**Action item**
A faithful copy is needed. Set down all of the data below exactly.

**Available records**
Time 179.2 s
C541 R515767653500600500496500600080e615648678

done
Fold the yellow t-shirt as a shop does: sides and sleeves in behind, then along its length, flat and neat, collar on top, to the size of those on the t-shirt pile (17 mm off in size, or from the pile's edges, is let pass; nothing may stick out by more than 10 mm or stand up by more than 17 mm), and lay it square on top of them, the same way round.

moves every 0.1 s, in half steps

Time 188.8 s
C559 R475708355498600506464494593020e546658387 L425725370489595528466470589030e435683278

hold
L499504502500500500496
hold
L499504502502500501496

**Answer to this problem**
Time 179.2 s
C541 R515767653500600500496500600080e615648678

done
Fold the yellow t-shirt as a shop does: sides and sleeves in behind, then along its length, flat and neat, collar on top, to the size of those on the t-shirt pile (17 mm off in size, or from the pile's edges, is let pass; nothing may stick out by more than 10 mm or stand up by more than 17 mm), and lay it square on top of them, the same way round.

moves every 0.1 s, in half steps

Time 188.8 s
C559 R475708355498600506464494593020e546658387 L425725370489595528466470589030e435683278

hold
L499504502500500500496
hold
L499504502502500501496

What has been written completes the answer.